Motorola Razr V3 Custom Firmware

[Carmine Osterland]

Thispage contains answers to frequently asked questions about GrapheneOS. It's not an overview of the project or a list of interesting topics about GrapheneOS. Many of the answers would be nearly the same or identical for the latest release of the Android Open Source Project. The goal is to provide high quality answers to some of the most common questions about the project, so the developers and other community members can link to these and save lots of time while also providing higher quality answers.

Devices sold in partnership with specific carriers may be locked by the carrier, which will prevent installing GrapheneOS. This is primarily an issue with US carriers and isn't common elsewhere in the world. To avoid this, either don't buy a carrier device, or make sure it can be unlocked. It's the same hardware/firmware/software either way but carriers dislike having devices able to bypass their paywall for tethering, etc., so they disable it for the devices they sell as part of contracts.

The release tags for these devices have official builds and updates available. These devices meet the stringent privacy and security standards and have substantial upstream and downstream hardening specific to the devices.

The following devices are end-of-life, no longer receive firmware or most driver security updates, and receive extended support from GrapheneOS as part of the main releases with all GrapheneOS changes including all of the latest Android Open Source Project changes:

The following devices are end-of-life, no longer receive firmware or driver security updates, and receive extended support from GrapheneOS via a legacy branch based on Android 13 with only the Android Open Source Project security backports, certain other security patches, and other minimal changes to keep them working:

Many other devices are supported by GrapheneOS at a source level, and it can be built for them without modifications to the existing GrapheneOS source tree. Device support repositories for the Android Open Source Project can simply be dropped into the source tree, with at most minor modifications within them to support GrapheneOS. In most cases, substantial work beyond that will be needed to bring the support up to the same standards. For most devices, the hardware and firmware will prevent providing a reasonably secure device, regardless of the work put into device support.

GrapheneOS does not support being used as a Generic System Image, which only exists for development/testing purposes and isn't usable for GrapheneOS since we require kernel changes and the userspace part of the OS cannot run on top of a kernel without the required functionality. The generic targets simply run on top of the underlying device support code (firmware, kernel, device trees, vendor code) rather than shipping it and keeping it updated. It would be possible to ship generic system images with separate updates for the device support code.

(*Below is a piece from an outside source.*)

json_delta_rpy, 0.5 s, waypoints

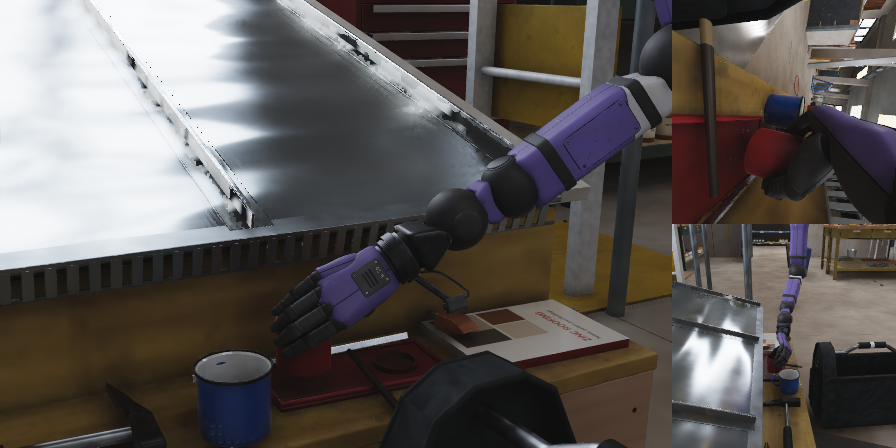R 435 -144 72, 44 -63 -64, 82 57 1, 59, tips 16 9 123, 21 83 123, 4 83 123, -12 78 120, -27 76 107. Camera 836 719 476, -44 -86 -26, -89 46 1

However, it would be drastically more complicated to maintain and support due to combinations of different versions and it would cause complications for the hardening done by GrapheneOS. The motivation doesn't exist for GrapheneOS, since full updates with deltas to minimize bandwidth can be shipped for every device and GrapheneOS is the only party involved in providing the updates. For the same reason, it has little use for the ability to provide out-of-band updates to system image components including all the apps and many other components.

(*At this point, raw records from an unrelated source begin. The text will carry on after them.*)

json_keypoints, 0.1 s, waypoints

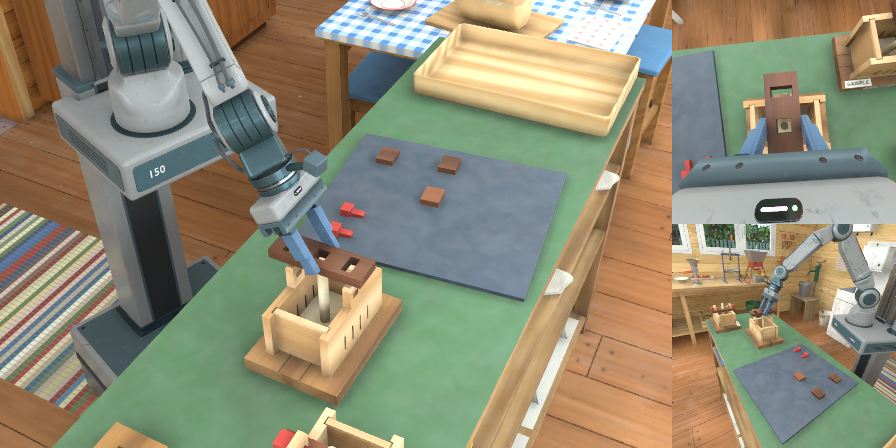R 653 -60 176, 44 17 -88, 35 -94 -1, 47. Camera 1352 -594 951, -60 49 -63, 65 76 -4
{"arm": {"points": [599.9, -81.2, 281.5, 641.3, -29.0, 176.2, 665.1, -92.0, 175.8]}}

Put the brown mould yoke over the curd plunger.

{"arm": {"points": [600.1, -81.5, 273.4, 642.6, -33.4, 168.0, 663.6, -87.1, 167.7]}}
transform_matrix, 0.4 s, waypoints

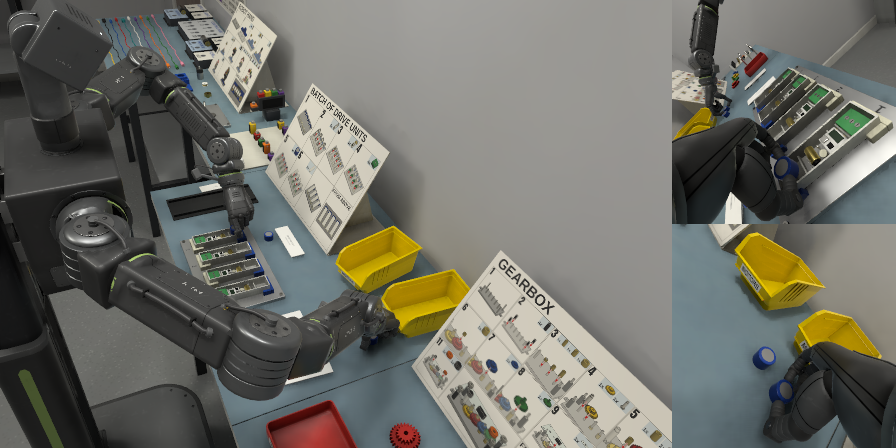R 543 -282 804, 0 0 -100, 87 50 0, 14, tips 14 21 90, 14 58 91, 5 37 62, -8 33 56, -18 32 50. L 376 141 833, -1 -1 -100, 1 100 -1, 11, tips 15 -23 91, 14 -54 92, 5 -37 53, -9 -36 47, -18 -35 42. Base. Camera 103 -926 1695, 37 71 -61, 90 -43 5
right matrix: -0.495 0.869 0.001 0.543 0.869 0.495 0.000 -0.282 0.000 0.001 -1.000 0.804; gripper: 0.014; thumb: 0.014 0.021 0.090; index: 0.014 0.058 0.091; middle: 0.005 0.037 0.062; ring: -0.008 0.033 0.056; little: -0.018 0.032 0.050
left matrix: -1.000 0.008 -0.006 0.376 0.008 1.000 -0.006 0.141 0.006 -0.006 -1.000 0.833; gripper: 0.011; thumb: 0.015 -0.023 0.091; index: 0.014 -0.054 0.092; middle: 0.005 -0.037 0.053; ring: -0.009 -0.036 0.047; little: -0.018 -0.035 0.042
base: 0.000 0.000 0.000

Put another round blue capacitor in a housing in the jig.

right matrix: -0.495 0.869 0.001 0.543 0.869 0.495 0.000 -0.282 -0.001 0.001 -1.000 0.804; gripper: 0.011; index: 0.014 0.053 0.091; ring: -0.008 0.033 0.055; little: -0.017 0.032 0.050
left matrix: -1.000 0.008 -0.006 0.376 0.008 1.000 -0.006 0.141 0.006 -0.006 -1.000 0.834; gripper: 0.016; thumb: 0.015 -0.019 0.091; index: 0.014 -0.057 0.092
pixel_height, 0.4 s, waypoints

Some of the GrapheneOS sub-projects support other operating systems on a broader range of devices. Device support for Auditor and AttestationServer is documented in the overview of those projects. The hardened_malloc project supports nearly any Linux-based environment due to official support for musl, glibc and Bionic along with easily added support for other environments. It can easily run on non-Linux-based operating systems too, and supporting some like HardenedBSD is planned but depends on contributors from those communities.

We strongly recommend only purchasing one of the following devices for GrapheneOS due to better security and a long minimum support guarantee from launch for full security updates and other improvements:

8th generation Pixels provide a minimum guarantee of 7 years of support from launch instead of the previous 5 year minimum guarantee. 8th generation Pixels also bring support for the incredibly powerful hardware memory tagging security feature as part of moving to new ARMv9 CPU cores. GrapheneOS uses hardware memory tagging by default to protect the base OS and known compatible user installed apps against exploitation, with the option to use it for all apps and opt-out on a case-by-case basis for the few incompatible with it.

The Pixel 7 and Pixel 7 Pro are all around improvements over the Pixel 6 and Pixel 6 Pro with a significantly better GPU and cellular radio along with an incremental CPU upgrade. The 7th generation Pixels are far more similar to the previous generation than any prior Pixels.

The Pixel Tablet is a tablet variant of the 7th generation devices and the Pixel Fold is a hybrid phone/tablet. These share the same SoC and are nearly the same as the other 7th generation devices under the hood.

Devices are carefully chosen based on their merits rather than the project aiming to have broad device support. Broad device support is counter to the aims of the project, and the project will eventually be engaging in hardware and firmware level improvements rather than only offering suggestions and bug reports upstream for those areas. Much of the work on the project involves changes that are specific to different devices, and officially supported devices are the ones targeted by most of this ongoing work.

Hardware, firmware and software specific to devices like drivers play a huge role in the overall security of a device. The goal of the project is not to slightly improve some aspects of insecure devices and supporting a broad set of devices would be directly counter to the values of the project. A lot of the low-level work also ends up being fairly tied to the hardware.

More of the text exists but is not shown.